Giant Days is a deceptively simple story of three friends that start University together in England and over the course of three weeks become firm friends. It’s so well done that Giant Days has become one of my favourite comics of the year so far. The writer is John Allison of the webcomics Bobbins, Scary Go Round and Bad Machinery. This is his first published comic and, weird side fact, John lives where I used to live in Greater Manchester. Giant Days artist is Lissa Treiman who is currently working for Disney and the publisher is Boom! Studios.
A friend recommended Giant Days to me and it grabbed me instantly. It’s got irreverent humour, snarkiness and friendship–all things I value. Other people seemed to love it as well, as a six issue run has been extended to twelve issues. Which is great, because it means we get more time with the protagonists, Esther, Daisy and Susan. The characteristics of these three bring life to the comic in a way you rarely see.
Susan is level-headed and sensible, Esther is a drama queen, and Daisy is innocent and awkward thanks to her home schooled background. The first issue introduces these three characters so brilliantly you feel like you have always known them, it really shows how you can introduce characters successfully in a comic. If you have any interest in being a comics professional then you need to read Giant Days #1.

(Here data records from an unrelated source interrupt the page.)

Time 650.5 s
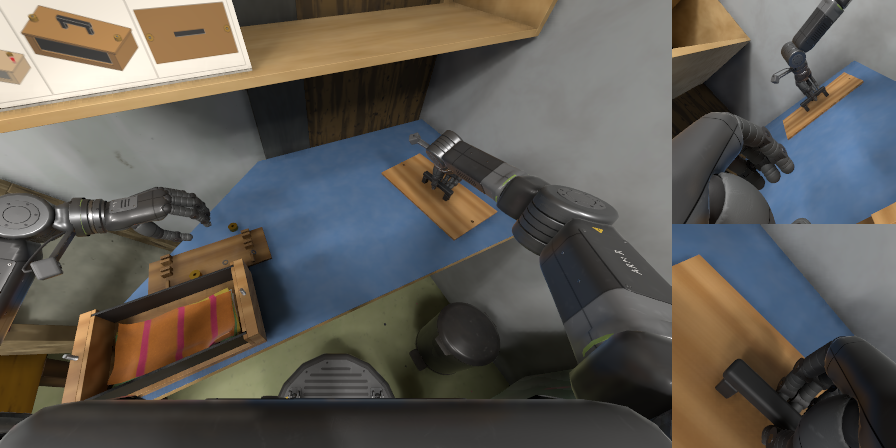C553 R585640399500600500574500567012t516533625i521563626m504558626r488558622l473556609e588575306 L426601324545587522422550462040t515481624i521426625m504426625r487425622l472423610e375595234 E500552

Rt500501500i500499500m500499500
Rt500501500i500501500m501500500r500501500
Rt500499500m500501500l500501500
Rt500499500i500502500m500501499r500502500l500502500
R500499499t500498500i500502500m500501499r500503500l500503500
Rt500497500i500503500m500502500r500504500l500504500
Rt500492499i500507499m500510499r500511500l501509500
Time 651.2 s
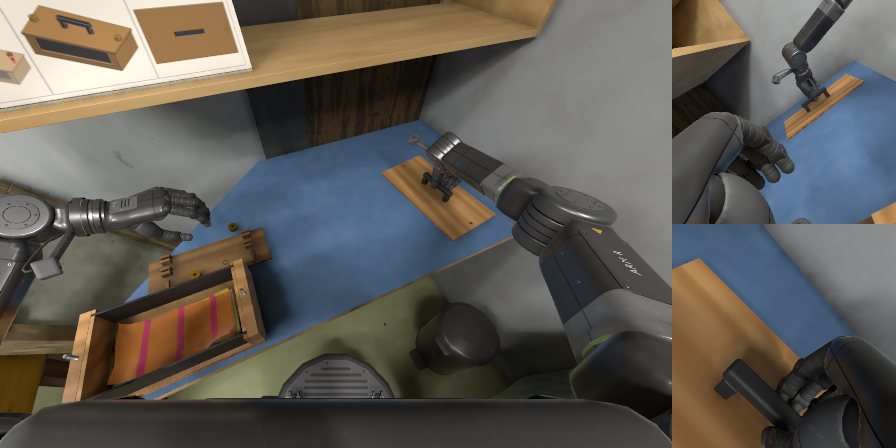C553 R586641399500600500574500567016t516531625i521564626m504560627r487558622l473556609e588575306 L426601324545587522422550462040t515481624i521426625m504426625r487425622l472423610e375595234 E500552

The story grows from light of interpersonal drama to more serious issues, there is not too much of an overall plot, it’s more of a melodrama with Susan and McGraw adding some connections between the stories. Issue two deals with a rampant case of flu going around the university and how each of them deal with the illness – or don’t in the case of Daisy and her knockoff Polish cure medicine.
All pervasive university lad/bro culture features in issue three, and Esther has to deal with being placed #3 on the fresh meat list. It’s a funny storyline and shows how you can write about a serious topic and still make it entertaining. Issue four deals with club drug culture and getting crushed when your crush says no. Daisy comes on to her new friend as she’s coming down and it doesn’t go well.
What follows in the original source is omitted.